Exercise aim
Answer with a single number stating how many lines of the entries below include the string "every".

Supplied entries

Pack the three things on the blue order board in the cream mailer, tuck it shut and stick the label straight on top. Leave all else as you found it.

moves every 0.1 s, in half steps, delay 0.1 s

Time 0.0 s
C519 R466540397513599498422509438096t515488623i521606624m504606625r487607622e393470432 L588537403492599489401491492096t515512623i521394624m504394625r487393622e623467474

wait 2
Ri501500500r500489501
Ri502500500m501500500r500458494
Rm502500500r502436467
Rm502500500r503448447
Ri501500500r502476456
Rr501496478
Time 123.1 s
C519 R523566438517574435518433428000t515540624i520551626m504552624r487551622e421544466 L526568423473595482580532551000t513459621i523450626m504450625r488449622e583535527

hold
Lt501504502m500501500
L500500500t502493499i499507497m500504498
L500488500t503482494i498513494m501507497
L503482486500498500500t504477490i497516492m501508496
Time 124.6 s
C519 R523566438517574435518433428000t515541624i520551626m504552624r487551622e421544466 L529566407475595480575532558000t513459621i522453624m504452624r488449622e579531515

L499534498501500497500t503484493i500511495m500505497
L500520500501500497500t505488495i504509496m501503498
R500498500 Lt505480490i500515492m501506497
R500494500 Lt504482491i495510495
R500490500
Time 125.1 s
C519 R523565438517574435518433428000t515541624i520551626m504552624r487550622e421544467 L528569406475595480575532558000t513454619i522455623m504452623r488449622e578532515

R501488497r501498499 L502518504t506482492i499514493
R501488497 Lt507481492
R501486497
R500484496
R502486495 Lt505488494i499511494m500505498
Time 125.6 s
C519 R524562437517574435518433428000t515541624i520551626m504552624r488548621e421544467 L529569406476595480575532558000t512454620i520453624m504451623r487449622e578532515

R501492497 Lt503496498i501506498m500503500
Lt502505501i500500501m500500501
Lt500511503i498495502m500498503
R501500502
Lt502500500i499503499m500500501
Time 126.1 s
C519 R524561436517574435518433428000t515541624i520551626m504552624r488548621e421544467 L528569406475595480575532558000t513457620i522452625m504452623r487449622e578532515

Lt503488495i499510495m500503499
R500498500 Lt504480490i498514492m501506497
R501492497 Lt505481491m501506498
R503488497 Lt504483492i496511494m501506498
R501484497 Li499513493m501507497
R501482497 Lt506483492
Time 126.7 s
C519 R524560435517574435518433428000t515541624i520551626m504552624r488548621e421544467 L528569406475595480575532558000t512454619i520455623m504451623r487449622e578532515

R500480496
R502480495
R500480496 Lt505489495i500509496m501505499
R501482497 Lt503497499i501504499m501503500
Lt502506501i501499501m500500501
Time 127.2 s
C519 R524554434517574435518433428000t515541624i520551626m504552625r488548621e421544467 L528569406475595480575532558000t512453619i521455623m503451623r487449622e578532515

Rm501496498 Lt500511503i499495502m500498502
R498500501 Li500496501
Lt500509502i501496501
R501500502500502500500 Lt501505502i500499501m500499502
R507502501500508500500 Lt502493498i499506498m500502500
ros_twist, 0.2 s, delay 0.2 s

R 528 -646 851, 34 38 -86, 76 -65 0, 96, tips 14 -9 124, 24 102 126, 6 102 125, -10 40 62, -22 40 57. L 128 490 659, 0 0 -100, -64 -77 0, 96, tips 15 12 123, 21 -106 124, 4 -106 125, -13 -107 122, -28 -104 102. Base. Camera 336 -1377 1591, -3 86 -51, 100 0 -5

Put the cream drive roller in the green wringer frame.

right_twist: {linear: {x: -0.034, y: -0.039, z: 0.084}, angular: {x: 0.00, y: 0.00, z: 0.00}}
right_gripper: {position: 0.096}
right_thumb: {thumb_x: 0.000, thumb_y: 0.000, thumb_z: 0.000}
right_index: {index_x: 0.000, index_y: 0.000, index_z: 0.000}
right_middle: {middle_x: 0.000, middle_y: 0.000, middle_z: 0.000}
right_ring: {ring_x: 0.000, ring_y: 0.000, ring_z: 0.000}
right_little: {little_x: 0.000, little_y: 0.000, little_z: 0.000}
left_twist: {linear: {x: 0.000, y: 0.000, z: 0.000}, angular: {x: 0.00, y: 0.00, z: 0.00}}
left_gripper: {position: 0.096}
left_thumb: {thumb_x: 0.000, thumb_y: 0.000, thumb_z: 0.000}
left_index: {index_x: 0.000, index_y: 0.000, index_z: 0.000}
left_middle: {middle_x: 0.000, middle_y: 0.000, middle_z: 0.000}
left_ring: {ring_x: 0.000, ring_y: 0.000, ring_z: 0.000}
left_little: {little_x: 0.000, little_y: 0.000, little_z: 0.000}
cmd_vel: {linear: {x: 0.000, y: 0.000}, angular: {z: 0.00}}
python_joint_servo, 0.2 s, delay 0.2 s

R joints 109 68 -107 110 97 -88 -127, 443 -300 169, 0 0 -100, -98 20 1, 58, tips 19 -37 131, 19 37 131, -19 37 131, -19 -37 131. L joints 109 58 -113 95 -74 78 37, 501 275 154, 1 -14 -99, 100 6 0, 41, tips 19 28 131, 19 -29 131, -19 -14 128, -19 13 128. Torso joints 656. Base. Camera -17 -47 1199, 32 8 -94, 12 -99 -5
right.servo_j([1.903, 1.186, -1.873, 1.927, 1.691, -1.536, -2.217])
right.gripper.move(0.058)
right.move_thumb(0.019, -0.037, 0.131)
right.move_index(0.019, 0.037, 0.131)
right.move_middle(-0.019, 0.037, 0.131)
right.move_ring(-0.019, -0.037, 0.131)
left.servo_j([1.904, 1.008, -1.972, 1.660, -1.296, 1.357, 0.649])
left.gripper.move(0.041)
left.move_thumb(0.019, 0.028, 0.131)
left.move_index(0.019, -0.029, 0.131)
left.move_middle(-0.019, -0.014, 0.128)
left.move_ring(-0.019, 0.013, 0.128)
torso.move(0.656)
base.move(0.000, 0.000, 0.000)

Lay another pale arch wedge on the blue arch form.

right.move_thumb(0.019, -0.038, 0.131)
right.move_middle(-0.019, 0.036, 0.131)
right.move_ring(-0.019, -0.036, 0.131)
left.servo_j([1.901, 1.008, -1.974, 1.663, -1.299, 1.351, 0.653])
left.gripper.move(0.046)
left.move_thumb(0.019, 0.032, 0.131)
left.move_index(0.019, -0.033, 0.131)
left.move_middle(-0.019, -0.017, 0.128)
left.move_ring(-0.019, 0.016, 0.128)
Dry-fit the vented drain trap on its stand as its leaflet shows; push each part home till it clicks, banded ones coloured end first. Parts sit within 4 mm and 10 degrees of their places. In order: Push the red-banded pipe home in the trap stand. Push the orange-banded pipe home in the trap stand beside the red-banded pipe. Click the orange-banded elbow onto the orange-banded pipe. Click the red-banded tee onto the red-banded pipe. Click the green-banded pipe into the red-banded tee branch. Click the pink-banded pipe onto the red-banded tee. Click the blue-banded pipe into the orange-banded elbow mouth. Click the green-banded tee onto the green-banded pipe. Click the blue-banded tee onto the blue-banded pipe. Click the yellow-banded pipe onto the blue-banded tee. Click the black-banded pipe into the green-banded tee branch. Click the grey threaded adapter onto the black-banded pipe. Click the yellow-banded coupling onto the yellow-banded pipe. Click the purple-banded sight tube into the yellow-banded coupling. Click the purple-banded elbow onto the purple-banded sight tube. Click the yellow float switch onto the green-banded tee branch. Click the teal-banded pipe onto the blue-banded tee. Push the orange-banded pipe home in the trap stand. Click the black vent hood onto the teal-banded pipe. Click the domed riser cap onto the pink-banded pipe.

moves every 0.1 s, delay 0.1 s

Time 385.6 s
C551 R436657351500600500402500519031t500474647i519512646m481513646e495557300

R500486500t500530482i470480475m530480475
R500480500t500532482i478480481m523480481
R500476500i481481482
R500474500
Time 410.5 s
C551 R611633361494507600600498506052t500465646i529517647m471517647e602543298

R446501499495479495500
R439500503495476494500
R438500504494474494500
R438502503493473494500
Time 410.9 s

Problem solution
2